Kimball wrote about the bus matrix in the ’90s for exactly this reason: to give teams a sheet of paper to put on the wall before opening the SQL editor. It’s an alignment exercise, not an architectural one. The architecture comes later, and it comes out much better if the sheet of paper has been done first.
What I learned #
The technical work — dim_customer, the xrefs, the views — was the easy part. The demanding part was getting three departments to agree on what “customer” means. And that part wasn’t solved by me: it was solved by the CFO with his political weight, by the governance committee with six weeks of patience, and by the customer’s DBA who had an impressive long memory of every choice made over the previous years and why.
When I see a DWH project starting today without a bus matrix drawn and shared, I raise my hand before we begin. Not to play the wise one — to remind myself that that phase, the one of aligning definitions, can’t be skipped. If you skip it, you pay for it later with interest. If you do it, the rest of the project becomes almost boring. Which is exactly how it should be.
Official Sources #
- Kimball Group — Enterprise Data Warehouse Bus Matrix
- Kimball Group — Conformed Dimension
- Kimball Group — Type 2: Add New Row (Slowly Changing Dimensions)
Glossary #
Bus Matrix — Two-dimensional Kimball matrix with business processes as rows and conformed dimensions as columns. Used to align departments on definitions before starting the physical design of the data warehouse.
Conformed Dimension — A shared dimension with the same structure, semantics and key across multiple data marts. Allows summing measures coming from different business processes without ambiguity.
Data Mart — A subset of the data warehouse focused on a single business process or functional area (sales, marketing, finance). Can be built independently by a department but risks diverging from the others when dimensional conformity is missing.

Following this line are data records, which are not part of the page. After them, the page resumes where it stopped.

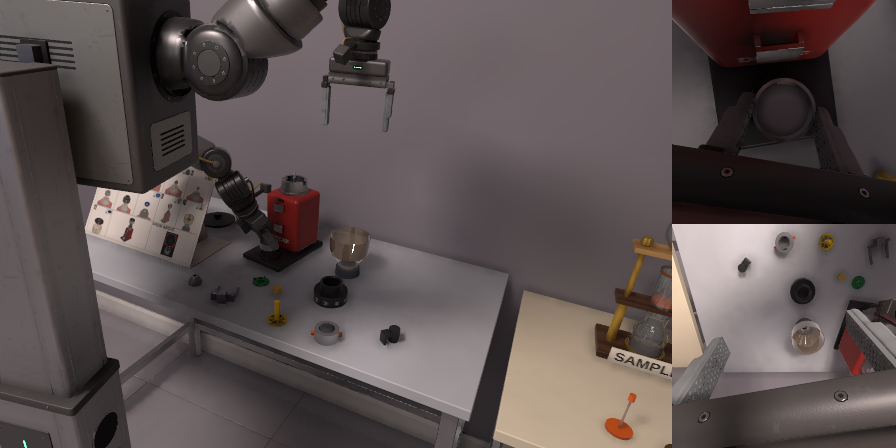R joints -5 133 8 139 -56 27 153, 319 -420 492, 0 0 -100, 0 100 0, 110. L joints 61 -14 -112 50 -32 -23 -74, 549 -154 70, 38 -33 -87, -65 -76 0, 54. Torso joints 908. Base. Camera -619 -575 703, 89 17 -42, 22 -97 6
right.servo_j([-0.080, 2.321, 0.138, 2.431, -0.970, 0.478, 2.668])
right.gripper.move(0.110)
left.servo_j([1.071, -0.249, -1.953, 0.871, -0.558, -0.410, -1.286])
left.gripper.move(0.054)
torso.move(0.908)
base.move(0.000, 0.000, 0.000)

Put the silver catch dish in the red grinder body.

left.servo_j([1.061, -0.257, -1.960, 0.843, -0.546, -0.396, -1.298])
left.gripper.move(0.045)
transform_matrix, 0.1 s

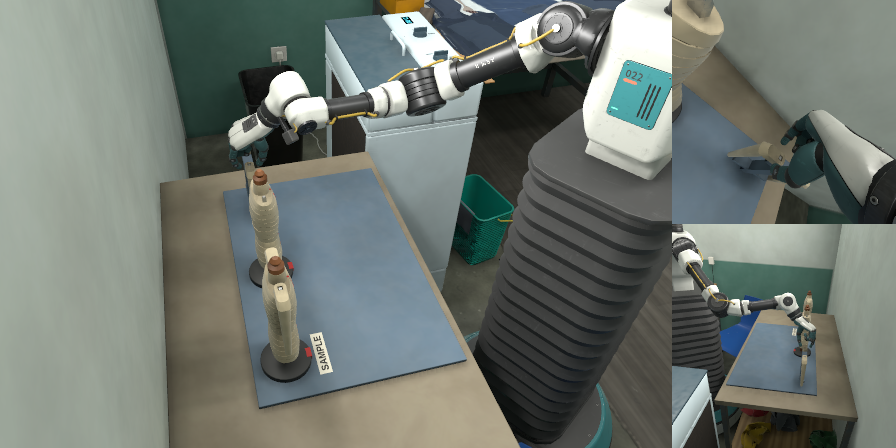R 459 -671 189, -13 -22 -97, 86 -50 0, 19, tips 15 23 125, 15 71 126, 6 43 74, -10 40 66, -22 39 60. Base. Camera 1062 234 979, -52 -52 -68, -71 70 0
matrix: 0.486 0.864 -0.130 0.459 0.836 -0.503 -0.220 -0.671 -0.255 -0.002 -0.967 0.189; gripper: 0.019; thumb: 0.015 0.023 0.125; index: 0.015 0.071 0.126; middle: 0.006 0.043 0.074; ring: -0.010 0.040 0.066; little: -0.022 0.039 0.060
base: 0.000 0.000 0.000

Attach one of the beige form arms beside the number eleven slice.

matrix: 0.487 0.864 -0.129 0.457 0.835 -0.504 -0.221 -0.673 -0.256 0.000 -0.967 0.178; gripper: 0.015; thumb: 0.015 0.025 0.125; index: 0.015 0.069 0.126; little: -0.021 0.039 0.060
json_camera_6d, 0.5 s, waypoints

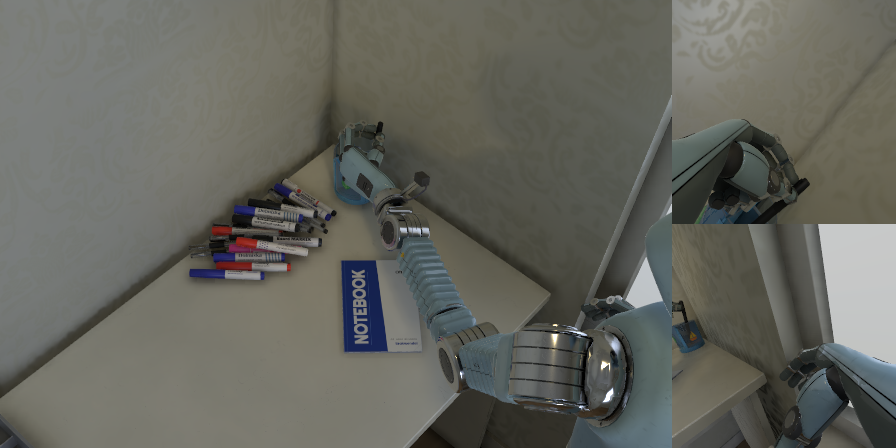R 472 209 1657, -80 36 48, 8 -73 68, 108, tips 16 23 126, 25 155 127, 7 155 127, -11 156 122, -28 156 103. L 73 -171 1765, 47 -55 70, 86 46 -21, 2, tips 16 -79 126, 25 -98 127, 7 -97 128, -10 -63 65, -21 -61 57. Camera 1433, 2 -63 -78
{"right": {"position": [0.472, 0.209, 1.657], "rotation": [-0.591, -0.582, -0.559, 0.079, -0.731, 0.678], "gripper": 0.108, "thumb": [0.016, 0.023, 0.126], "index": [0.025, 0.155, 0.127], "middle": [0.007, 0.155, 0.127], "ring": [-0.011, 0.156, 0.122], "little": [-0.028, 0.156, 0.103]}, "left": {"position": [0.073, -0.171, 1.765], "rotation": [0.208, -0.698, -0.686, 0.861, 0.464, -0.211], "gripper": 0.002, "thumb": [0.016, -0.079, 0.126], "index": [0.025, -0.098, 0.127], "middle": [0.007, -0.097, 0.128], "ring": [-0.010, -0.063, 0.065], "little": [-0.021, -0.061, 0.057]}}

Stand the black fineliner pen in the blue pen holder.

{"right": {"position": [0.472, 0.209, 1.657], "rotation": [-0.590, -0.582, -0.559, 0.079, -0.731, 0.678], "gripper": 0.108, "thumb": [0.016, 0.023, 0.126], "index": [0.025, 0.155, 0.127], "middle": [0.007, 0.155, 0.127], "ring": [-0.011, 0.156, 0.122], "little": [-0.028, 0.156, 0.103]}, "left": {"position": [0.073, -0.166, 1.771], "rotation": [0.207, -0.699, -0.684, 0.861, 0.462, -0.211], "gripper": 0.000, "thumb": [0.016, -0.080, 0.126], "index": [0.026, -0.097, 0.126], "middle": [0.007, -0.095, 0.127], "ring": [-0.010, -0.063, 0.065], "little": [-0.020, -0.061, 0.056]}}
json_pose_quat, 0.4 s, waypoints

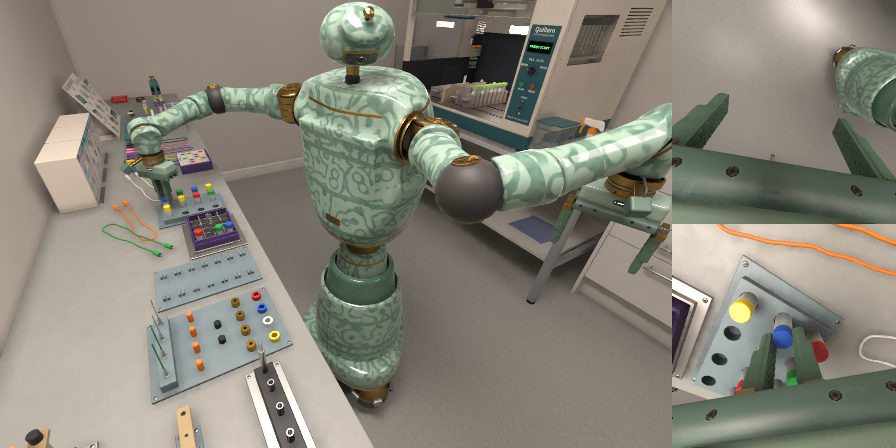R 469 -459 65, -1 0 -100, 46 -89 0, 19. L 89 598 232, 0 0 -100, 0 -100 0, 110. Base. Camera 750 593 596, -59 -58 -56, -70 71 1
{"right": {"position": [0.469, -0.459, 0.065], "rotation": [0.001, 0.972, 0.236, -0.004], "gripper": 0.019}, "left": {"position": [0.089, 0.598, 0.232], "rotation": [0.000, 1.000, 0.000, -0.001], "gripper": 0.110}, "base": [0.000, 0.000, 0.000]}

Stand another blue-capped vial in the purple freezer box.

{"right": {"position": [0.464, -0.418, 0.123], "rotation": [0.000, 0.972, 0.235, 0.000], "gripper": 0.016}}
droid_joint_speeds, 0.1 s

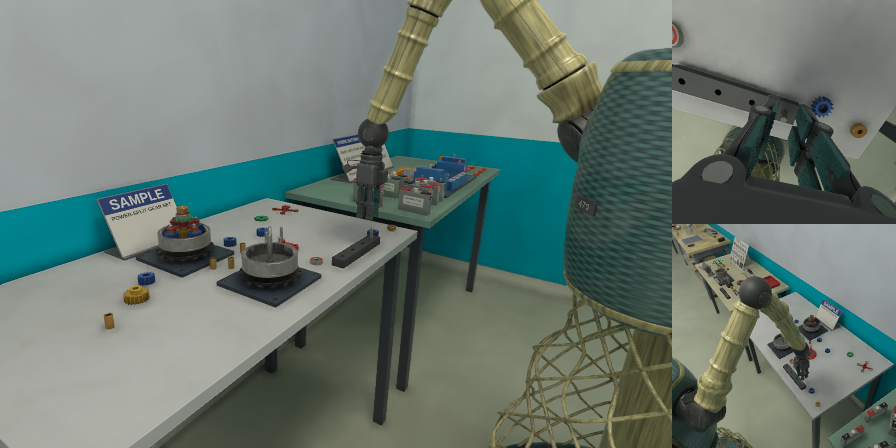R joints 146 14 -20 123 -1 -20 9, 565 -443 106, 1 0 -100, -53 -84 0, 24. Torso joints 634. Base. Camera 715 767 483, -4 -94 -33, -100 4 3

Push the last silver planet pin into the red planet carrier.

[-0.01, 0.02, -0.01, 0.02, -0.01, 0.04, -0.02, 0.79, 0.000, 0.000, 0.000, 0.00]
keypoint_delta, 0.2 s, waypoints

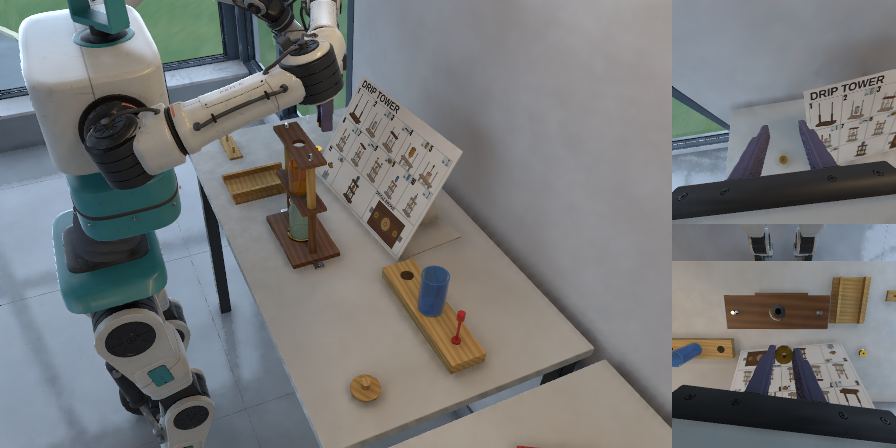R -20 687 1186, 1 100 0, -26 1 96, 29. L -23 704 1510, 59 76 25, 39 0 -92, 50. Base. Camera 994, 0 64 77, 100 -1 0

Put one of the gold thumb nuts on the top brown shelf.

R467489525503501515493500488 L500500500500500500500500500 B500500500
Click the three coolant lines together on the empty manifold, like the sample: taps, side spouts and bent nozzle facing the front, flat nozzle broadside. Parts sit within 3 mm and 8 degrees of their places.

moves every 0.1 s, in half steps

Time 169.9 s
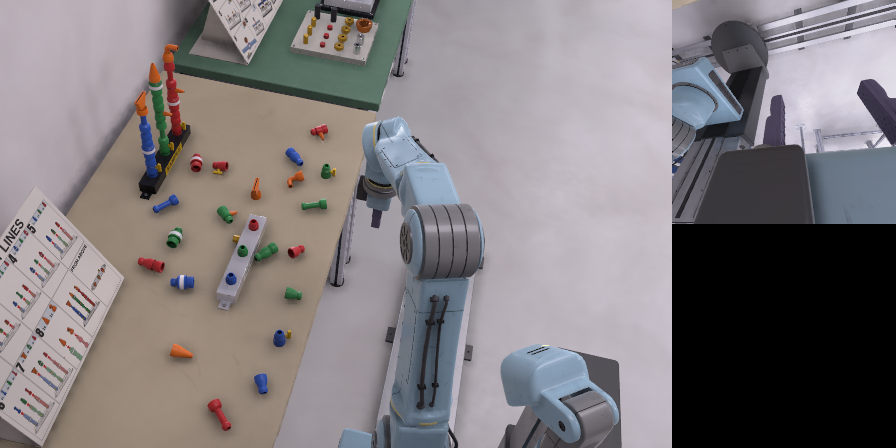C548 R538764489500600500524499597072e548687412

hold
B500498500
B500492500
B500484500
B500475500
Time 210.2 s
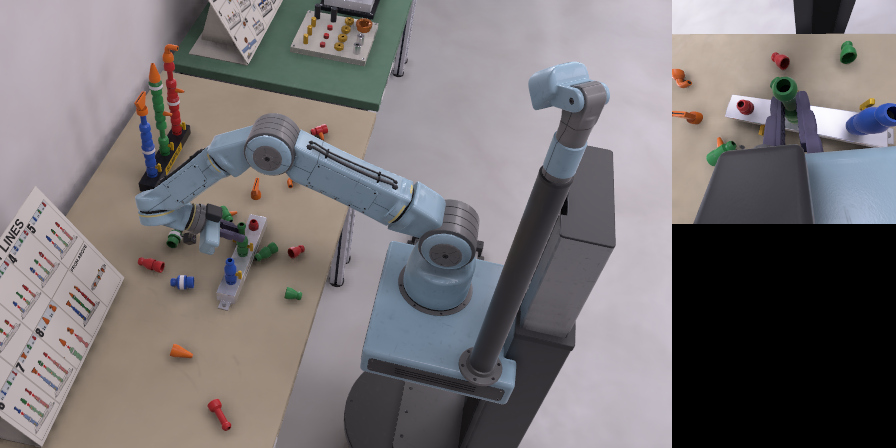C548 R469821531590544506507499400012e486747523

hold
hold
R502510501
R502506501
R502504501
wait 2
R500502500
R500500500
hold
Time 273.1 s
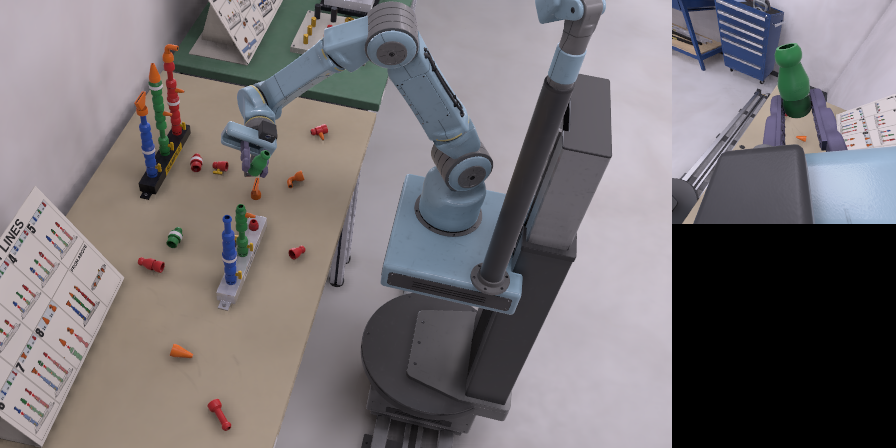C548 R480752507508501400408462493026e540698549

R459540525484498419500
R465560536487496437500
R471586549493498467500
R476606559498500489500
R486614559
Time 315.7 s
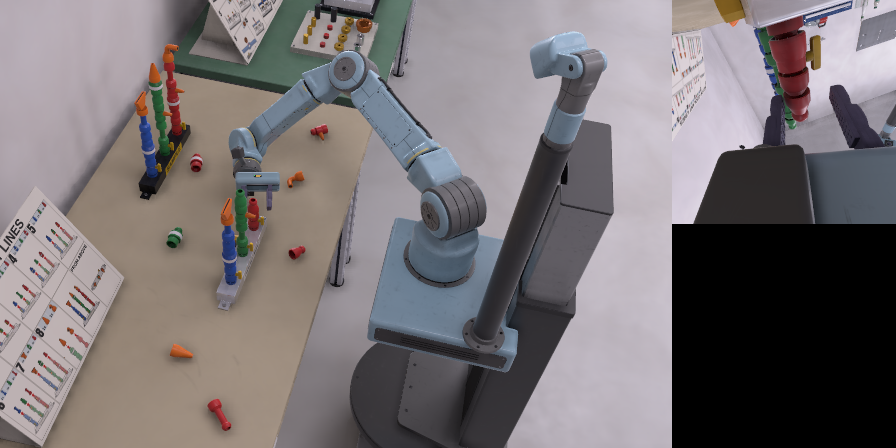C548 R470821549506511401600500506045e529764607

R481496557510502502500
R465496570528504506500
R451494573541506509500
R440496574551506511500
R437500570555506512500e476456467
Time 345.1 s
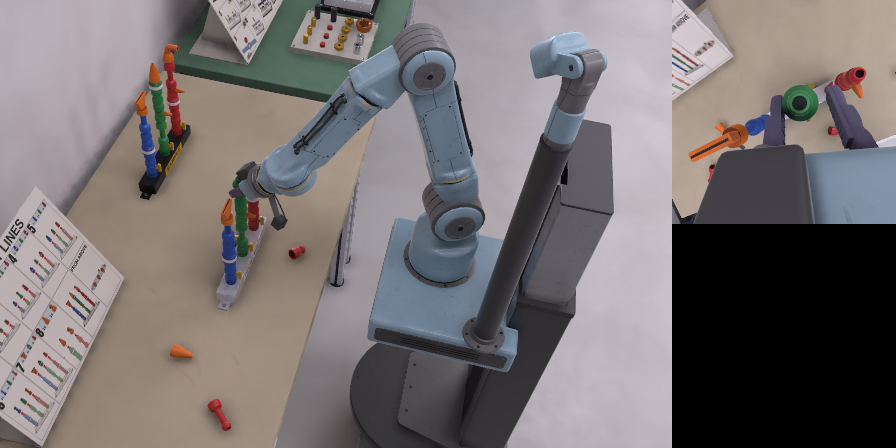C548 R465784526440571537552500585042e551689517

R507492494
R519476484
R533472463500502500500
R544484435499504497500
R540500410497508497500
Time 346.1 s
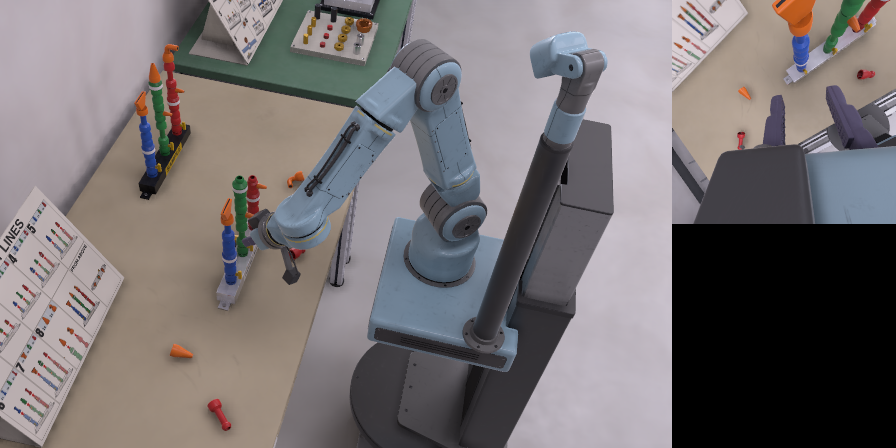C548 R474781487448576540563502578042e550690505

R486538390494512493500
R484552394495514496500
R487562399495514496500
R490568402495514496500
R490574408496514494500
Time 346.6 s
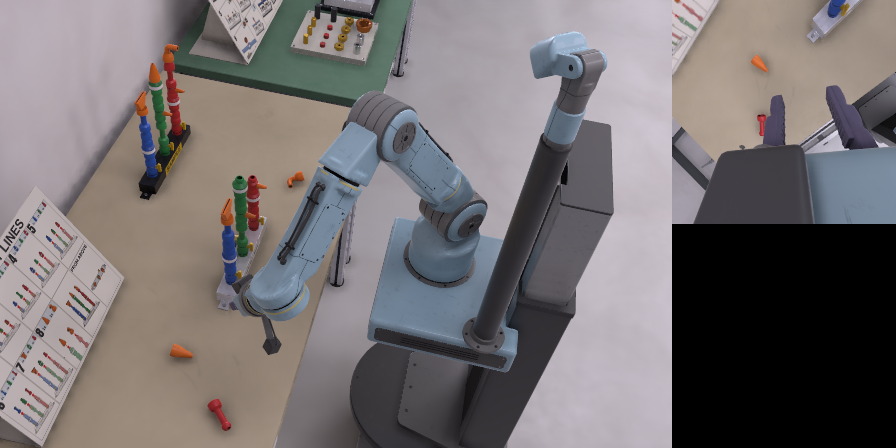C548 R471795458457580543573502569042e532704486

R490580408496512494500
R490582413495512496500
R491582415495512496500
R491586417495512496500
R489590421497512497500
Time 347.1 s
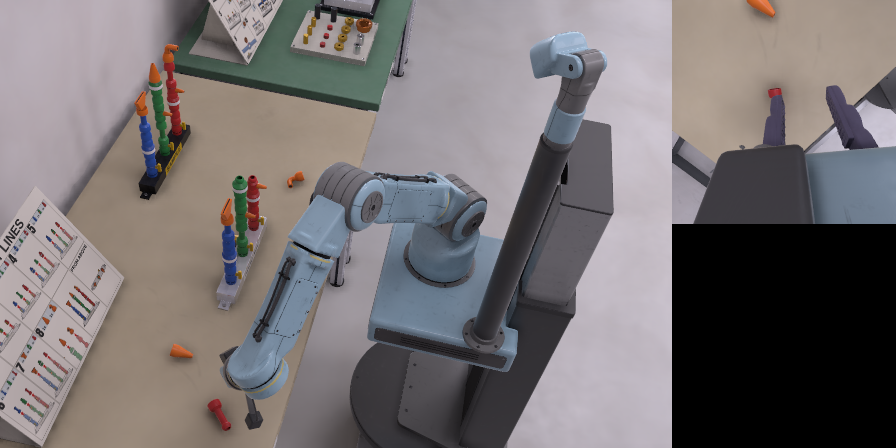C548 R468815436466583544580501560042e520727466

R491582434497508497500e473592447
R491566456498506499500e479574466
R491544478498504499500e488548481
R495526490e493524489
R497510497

Kimball — Ralph Kimball, methodology for designing data warehouses based on dimensional modeling, star schema and bus matrix. Bottom-up approach starting from business processes and building integrated data marts via conformed dimensions.
Star Schema — A data model with a central fact table linked to multiple dimension tables. The base pattern of every Kimball data mart and the natural ground on which conformed dimensions operate.